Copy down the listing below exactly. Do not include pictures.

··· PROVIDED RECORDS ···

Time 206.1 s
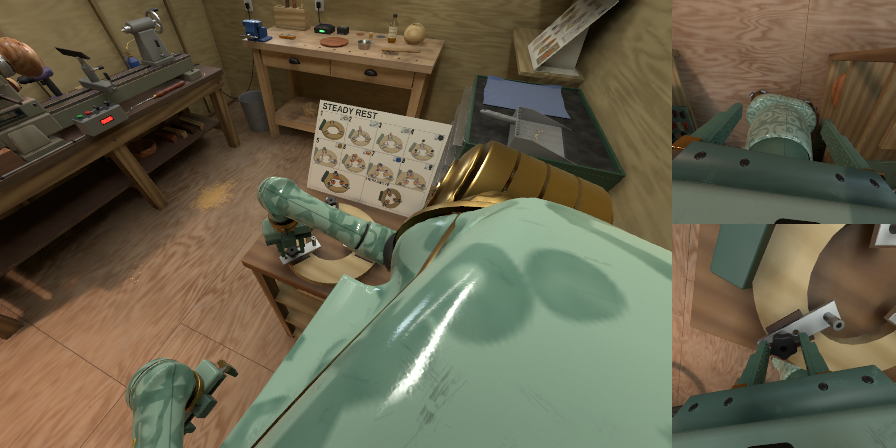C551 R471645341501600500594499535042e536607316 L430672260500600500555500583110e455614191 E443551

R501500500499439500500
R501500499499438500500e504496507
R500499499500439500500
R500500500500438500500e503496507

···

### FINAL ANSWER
Time 206.1 s
C551 R471645341501600500594499535042e536607316 L430672260500600500555500583110e455614191 E443551

R501500500499439500500
R501500499499438500500e504496507
R500499499500439500500
R500500500500438500500e503496507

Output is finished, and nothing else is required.